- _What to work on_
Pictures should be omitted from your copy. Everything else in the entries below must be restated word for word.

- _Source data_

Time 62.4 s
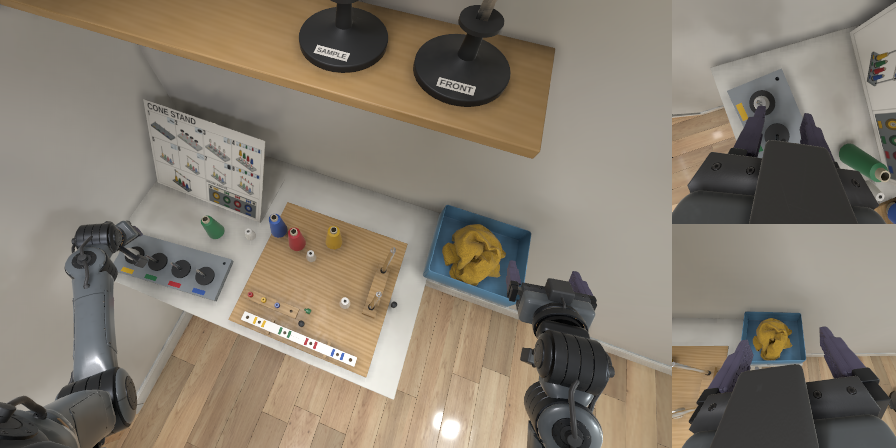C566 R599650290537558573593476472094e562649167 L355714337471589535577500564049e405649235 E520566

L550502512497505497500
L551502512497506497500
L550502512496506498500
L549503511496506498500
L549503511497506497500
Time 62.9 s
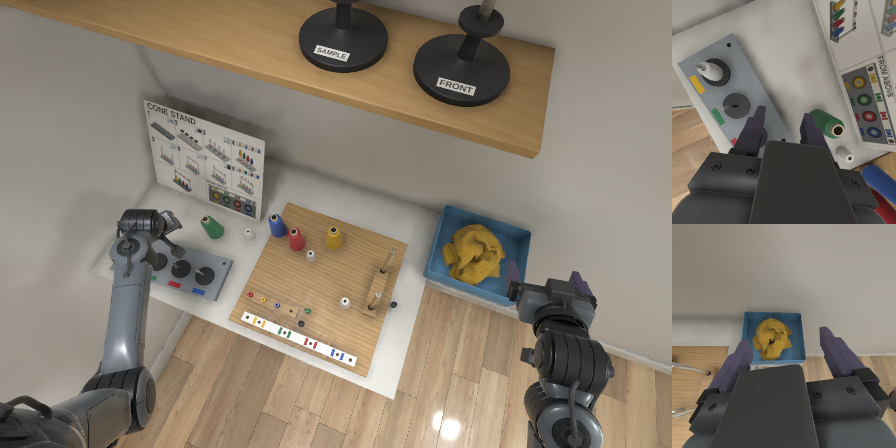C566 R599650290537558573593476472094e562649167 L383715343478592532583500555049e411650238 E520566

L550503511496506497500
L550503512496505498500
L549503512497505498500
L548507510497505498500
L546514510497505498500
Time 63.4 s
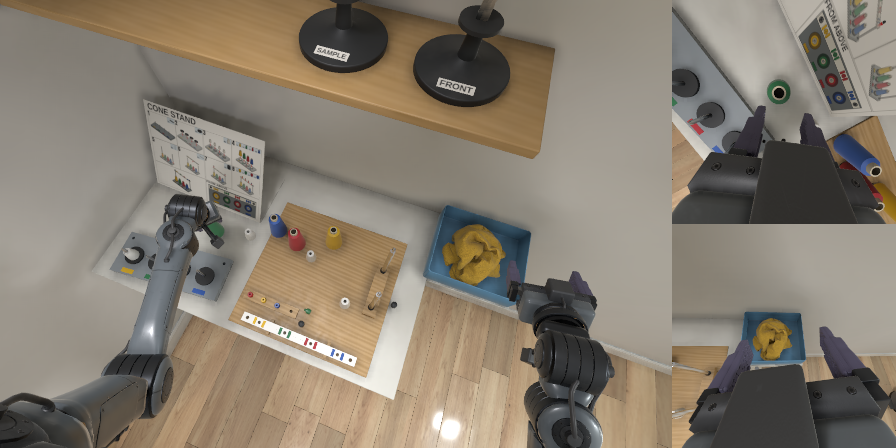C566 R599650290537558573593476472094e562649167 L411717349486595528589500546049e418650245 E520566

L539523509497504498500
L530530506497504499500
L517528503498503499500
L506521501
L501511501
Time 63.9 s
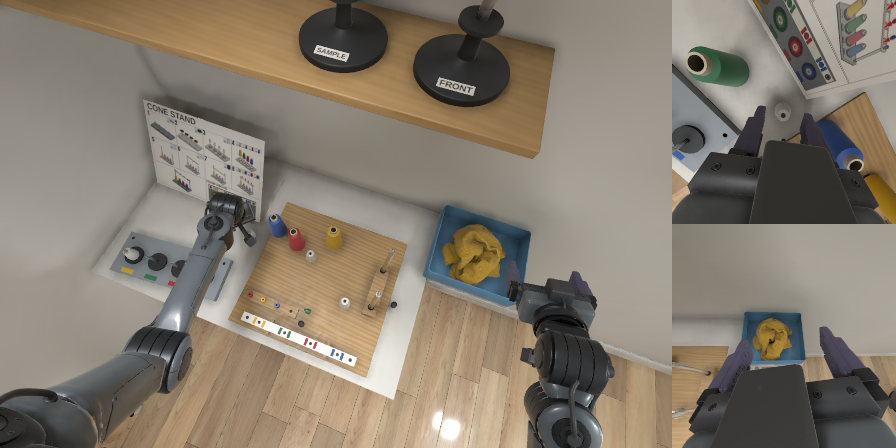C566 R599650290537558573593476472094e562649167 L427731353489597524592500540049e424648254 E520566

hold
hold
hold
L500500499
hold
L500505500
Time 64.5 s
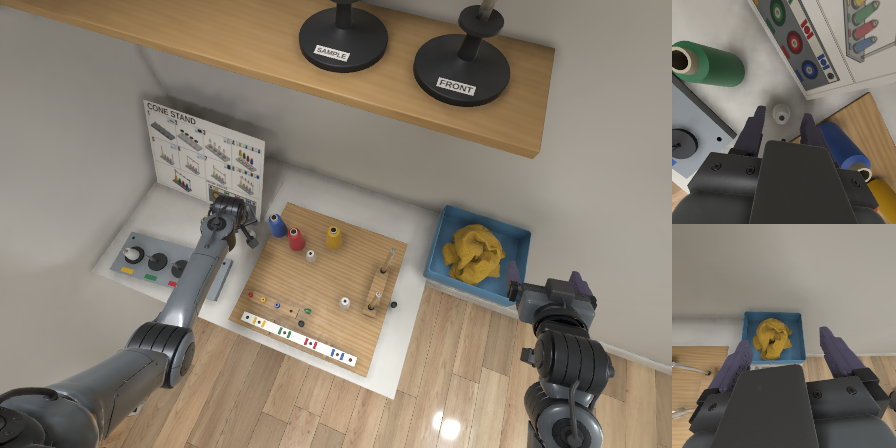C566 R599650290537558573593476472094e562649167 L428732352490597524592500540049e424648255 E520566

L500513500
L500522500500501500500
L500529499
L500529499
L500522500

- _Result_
Time 62.4 s
C566 R599650290537558573593476472094e562649167 L355714337471589535577500564049e405649235 E520566

L550502512497505497500
L551502512497506497500
L550502512496506498500
L549503511496506498500
L549503511497506497500
Time 62.9 s
C566 R599650290537558573593476472094e562649167 L383715343478592532583500555049e411650238 E520566

L550503511496506497500
L550503512496505498500
L549503512497505498500
L548507510497505498500
L546514510497505498500
Time 63.4 s
C566 R599650290537558573593476472094e562649167 L411717349486595528589500546049e418650245 E520566

L539523509497504498500
L530530506497504499500
L517528503498503499500
L506521501
L501511501
Time 63.9 s
C566 R599650290537558573593476472094e562649167 L427731353489597524592500540049e424648254 E520566

hold
hold
hold
L500500499
hold
L500505500
Time 64.5 s
C566 R599650290537558573593476472094e562649167 L428732352490597524592500540049e424648255 E520566

L500513500
L500522500500501500500
L500529499
L500529499
L500522500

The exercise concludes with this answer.